Later in Lviv there was Prisoner of War Camp 275 for German prisoners of war of the Second World War. Near the camp there was a POW cemetery with over 800 graves. Those who were seriously ill were cared for in Prisoner of War Hospital 1241.
| Population composition in Lviv in percent |
| Ethnic group | 1900 | 1931 | 1959 | 2001 |
| Ukrainians | 19,9 | 15,9 | 60,0 | 88,1 |
| Russians | 000 | 00,2 | 27,0 | 08,9 |
| Jews | 26,5 | 31,9 | 06,0 | 00,3 |
| Poland | 49,4 | 50,4 | 04,0 | 00,9 |
Soviet Lvov 1945-1991
When the city came under Soviet rule again in the course of the Lviv-Sandomierz operation in 1944, most of the Poles living there were expelled. Part of the population was settled in Lower Silesia, especially in Wroclaw, after the Germans living there were expelled. Many Ukrainians who had previously lived in Polish western Galicia and central Poland were simultaneously forcibly resettled from Poland and settled by the USSR in or near Lvov. This fundamentally changed the ethnic and cultural composition of the city. The traditional Polish, Jewish and Armenian populations were replaced by Ukrainians.

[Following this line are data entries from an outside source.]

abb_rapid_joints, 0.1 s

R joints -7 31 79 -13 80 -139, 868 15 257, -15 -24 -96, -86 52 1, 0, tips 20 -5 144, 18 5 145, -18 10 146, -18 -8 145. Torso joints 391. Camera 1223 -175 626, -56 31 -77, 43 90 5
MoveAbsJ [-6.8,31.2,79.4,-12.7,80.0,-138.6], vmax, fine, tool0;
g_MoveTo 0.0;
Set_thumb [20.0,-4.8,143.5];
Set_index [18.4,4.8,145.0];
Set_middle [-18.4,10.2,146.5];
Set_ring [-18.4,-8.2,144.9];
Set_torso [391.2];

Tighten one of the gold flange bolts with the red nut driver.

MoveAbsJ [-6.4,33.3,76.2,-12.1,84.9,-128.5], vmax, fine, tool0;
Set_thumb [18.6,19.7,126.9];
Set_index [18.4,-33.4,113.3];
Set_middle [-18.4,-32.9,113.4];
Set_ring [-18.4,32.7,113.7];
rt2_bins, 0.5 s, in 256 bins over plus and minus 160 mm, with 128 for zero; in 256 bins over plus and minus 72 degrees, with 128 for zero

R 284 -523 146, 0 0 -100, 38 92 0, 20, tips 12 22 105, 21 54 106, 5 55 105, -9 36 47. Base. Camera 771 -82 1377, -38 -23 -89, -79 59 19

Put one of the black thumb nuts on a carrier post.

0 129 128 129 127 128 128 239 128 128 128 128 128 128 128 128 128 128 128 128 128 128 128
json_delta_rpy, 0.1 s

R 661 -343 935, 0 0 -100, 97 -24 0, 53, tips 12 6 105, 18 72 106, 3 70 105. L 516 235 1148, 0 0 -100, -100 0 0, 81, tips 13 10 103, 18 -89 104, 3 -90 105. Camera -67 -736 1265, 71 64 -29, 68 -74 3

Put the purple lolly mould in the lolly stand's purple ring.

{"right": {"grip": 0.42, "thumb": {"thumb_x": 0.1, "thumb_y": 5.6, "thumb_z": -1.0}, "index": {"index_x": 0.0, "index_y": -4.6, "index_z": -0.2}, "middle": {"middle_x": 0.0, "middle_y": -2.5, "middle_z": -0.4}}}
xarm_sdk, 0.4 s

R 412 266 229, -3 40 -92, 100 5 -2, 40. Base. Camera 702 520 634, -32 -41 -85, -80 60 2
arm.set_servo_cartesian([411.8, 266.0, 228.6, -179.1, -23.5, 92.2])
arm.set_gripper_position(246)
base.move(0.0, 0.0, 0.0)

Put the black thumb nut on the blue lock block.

The Soviet authorities began the reconstruction of the city, which was accompanied by the influx of skilled workers from all over the USSR and the industrialization of Lvov. By the 1980s, 137 large factories had been established, producing buses (LAZ), trucks, televisions, and machinery. The city population grew from 330,000 to 760,000. At the same time, nationalist currents among western Ukrainians were suppressed.
Ukrainian Lviv from 1991
Lviv has been part of independent Ukraine since 1991. Since then, autonomy aspirations have repeatedly emanated from Galicia, not least because of Lviv's history as the capital of its own kingdom. The city celebrated the 750th anniversary of its existence in the fall of 2006.